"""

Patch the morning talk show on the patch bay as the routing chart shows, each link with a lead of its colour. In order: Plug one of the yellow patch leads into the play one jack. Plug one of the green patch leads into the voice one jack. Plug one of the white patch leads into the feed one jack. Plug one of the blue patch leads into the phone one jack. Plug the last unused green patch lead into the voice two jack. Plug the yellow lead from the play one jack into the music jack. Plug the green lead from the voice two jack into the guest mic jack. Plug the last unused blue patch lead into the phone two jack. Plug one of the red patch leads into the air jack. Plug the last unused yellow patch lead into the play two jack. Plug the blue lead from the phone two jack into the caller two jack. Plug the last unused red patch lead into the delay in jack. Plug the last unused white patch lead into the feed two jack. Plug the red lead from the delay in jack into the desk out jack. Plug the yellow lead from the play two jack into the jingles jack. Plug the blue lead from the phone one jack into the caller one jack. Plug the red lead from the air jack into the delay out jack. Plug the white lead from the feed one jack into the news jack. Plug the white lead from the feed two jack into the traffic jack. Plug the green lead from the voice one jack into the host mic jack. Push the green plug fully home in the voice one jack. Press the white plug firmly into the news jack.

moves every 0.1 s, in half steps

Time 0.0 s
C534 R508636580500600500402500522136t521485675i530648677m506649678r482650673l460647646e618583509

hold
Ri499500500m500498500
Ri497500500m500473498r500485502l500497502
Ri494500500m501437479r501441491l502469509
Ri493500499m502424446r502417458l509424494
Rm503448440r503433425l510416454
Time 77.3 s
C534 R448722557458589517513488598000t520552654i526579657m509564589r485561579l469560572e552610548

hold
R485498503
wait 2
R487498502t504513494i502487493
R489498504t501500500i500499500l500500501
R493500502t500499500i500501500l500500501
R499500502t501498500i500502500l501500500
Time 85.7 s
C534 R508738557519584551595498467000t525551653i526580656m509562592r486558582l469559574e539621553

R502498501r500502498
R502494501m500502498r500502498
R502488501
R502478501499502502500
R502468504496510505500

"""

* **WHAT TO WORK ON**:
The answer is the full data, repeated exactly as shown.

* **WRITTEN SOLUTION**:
Patch the morning talk show on the patch bay as the routing chart shows, each link with a lead of its colour. In order: Plug one of the yellow patch leads into the play one jack. Plug one of the green patch leads into the voice one jack. Plug one of the white patch leads into the feed one jack. Plug one of the blue patch leads into the phone one jack. Plug the last unused green patch lead into the voice two jack. Plug the yellow lead from the play one jack into the music jack. Plug the green lead from the voice two jack into the guest mic jack. Plug the last unused blue patch lead into the phone two jack. Plug one of the red patch leads into the air jack. Plug the last unused yellow patch lead into the play two jack. Plug the blue lead from the phone two jack into the caller two jack. Plug the last unused red patch lead into the delay in jack. Plug the last unused white patch lead into the feed two jack. Plug the red lead from the delay in jack into the desk out jack. Plug the yellow lead from the play two jack into the jingles jack. Plug the blue lead from the phone one jack into the caller one jack. Plug the red lead from the air jack into the delay out jack. Plug the white lead from the feed one jack into the news jack. Plug the white lead from the feed two jack into the traffic jack. Plug the green lead from the voice one jack into the host mic jack. Push the green plug fully home in the voice one jack. Press the white plug firmly into the news jack.

moves every 0.1 s, in half steps

Time 0.0 s
C534 R508636580500600500402500522136t521485675i530648677m506649678r482650673l460647646e618583509

hold
Ri499500500m500498500
Ri497500500m500473498r500485502l500497502
Ri494500500m501437479r501441491l502469509
Ri493500499m502424446r502417458l509424494
Rm503448440r503433425l510416454
Time 77.3 s
C534 R448722557458589517513488598000t520552654i526579657m509564589r485561579l469560572e552610548

hold
R485498503
wait 2
R487498502t504513494i502487493
R489498504t501500500i500499500l500500501
R493500502t500499500i500501500l500500501
R499500502t501498500i500502500l501500500
Time 85.7 s
C534 R508738557519584551595498467000t525551653i526580656m509562592r486558582l469559574e539621553

R502498501r500502498
R502494501m500502498r500502498
R502488501
R502478501499502502500
R502468504496510505500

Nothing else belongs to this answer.